Monday 29 December 2014

Exploring online identity - convergence of self


From Multitude to Convergence: Contemporary Trends in the Study of online Identity (Gradinaru, 2013)

This paper attempts to explore the changes in our understanding of identity, and how ‘technological domestication’ (the fact that the internet is a functional part of our everyday lives), has meant a convergence in the online/offline identity. Today our online identities are similar to our offline, as people want to be honest and direct, and because it would be incredibly difficult to manage multi-personalities now that it is easier for us to find ways of verifying people’s identities and that we have less control, sometimes, as a user. The information about us needs to fit together.

I remember reading a number of articles when I first started my Masters in Online and Distance Education about anonymity and identity and how the internet is changing behaviour. So this article, despite it being a difficult read, really spoke about the ways that technology use has changed and that for most people, honesty and ‘realistic’ portrayals of self are more important, especially in a networked age. Gradinaru takes us back to the early internet of the 1990s and how the multitude of possibilities and anonymity spoke to us of the freedom and liberty that the internet affords, and links in with postmodern ideas and multiple personalities.  ‘Self’ could be distributed and so we could have a portfolio of personalities and play different roles at the same time. Being able to explore numerous aspects of ourselves potentially led to tensions between our online and offline identities.

However the way we use the internet and technology itself has changed, especially with the advent of social media tools and platforms, meaning that the difficulty is now knowing which identity to us in which context (Rodogno, 2011). Or in fact knowing what context we are in. Rodogno introduces the idea of ‘content collapse’ in sense that the complexity of the platforms and services available to us make it difficult for us to determine which identity we are in, and so multiple audiences are suddenly in the same context.  Therefore as users it’s not surprising that we have started adopting a ‘imagined audience’ and lean towards shaping our online identity to that of our offline. Otherwise we have a great deal of work to do in ‘archiving’ and protecting our different personalities.

Online identity then, is about how we present ourselves to others, but also about how we perceive ourselves through our interaction with others. This the way we present ourselves online becomes a process of managing and constructing impressions, so that we can control how other perceives us. Therefore the internet is no longer a playground with which to construct different identities (although we still use the internet to explore different facets of identity), it becomes a way of ‘customising’ our identities, with symbolic markers that link back to the ‘real’.

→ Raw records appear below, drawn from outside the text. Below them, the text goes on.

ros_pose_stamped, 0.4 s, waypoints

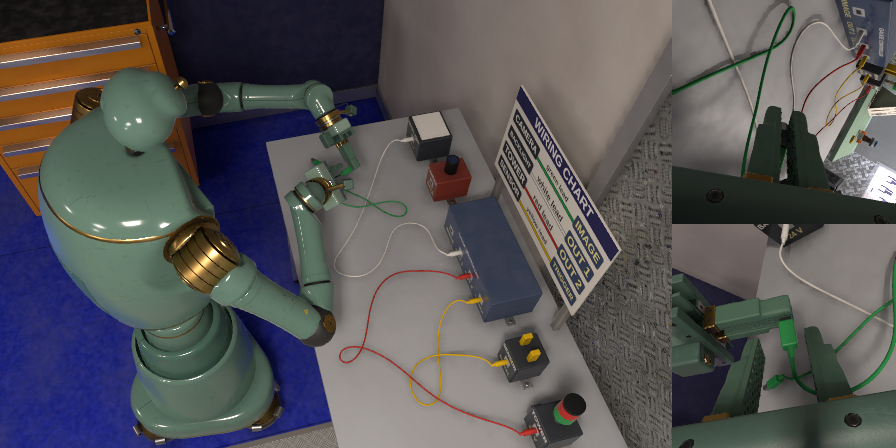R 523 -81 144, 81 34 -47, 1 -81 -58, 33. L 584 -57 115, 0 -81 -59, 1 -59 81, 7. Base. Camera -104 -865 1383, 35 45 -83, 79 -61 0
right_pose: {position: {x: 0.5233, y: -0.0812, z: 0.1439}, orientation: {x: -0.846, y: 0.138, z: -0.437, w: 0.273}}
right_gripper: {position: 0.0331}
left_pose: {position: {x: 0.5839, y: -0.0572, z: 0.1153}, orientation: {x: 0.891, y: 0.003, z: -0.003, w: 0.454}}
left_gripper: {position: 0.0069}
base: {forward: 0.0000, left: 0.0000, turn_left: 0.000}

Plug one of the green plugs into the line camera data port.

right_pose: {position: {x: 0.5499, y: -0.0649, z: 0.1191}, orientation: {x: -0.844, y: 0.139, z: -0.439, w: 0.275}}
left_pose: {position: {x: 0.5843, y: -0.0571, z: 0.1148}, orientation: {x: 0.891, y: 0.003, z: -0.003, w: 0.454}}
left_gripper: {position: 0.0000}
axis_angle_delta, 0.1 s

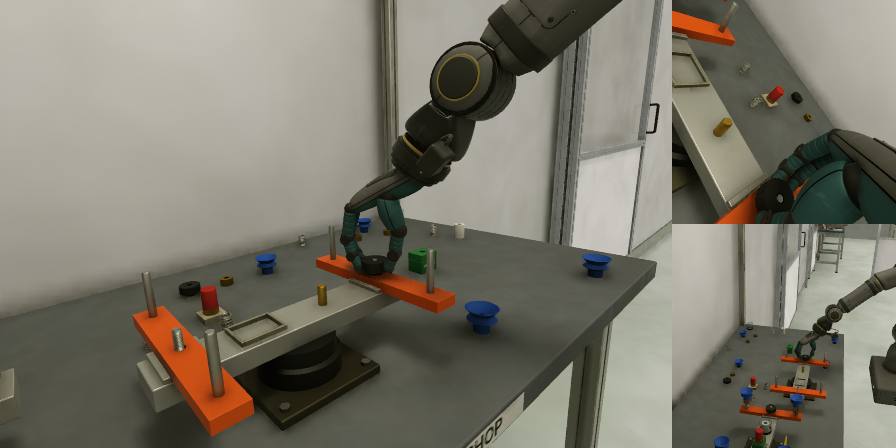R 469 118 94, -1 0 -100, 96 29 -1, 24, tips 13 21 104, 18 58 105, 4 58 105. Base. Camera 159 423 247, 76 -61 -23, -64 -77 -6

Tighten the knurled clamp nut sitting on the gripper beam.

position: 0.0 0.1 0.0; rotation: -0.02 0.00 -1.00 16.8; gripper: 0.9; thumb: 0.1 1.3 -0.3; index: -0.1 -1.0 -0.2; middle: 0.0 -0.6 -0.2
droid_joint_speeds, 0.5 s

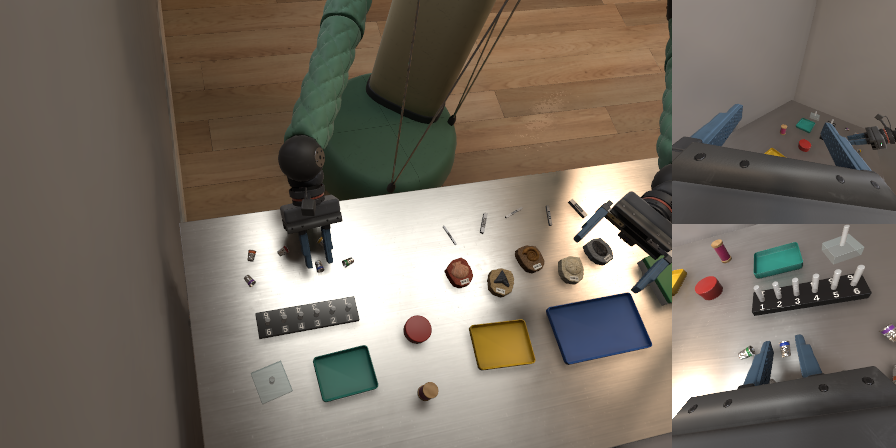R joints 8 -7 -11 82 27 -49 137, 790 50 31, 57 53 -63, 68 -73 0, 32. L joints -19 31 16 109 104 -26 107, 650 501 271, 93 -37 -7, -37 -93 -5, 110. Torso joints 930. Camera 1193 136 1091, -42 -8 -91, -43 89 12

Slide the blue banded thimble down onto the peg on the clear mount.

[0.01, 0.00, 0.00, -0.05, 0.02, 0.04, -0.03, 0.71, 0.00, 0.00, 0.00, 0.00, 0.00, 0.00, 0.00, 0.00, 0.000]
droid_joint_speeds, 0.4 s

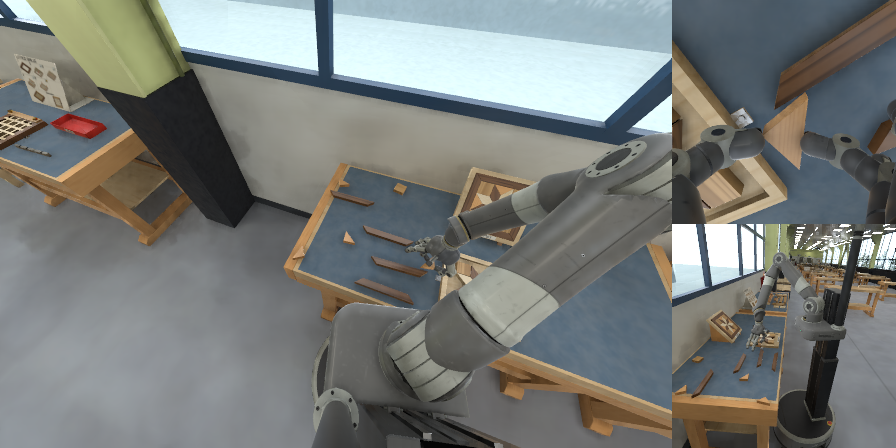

How is this relevant to my project?
Many of our volunteers will be of a generation who lived through these debates in the 1990s, and may see the internet still as this ‘other’ place where people go to play and be someone or something they are not. The article reminds us that the way we use technology has changed. The more embedded it has become, the more people use it as a part of their everyday lives, and so their online identities will mirror the offline. That’s not to say that there aren’t people who create completing anonymous identities, and we know that some of the fears about safety come from the fear of not knowing who you are talking to. But it has become easier to verify identity. Because people are being ‘real’.
Thus if we want to help our volunteers with their trust issues, we can once again draw on our values. The way we behave and act offline should be the same as the way we behave online. The way we interact with strangers, should be the same. Just as we might be wary of the stranger on the bus, we should also be wary of the stranger wanting to be our friend on Facebook. Being ‘real’ about our identity makes it easier to manage our identity.

Gradinaru, C. (2013). From Multitude to Convergence: Contemporary Trends in the Study of Online Identity. Argumentum: Journal The Seminar Of Discursive Logic, Argumentation Theory & Rhetoric, 11(2), 95-108.

Rodogno, R. (2011). “Personal Identity Online”. Philosophy and Technology 25 (3): 309-328.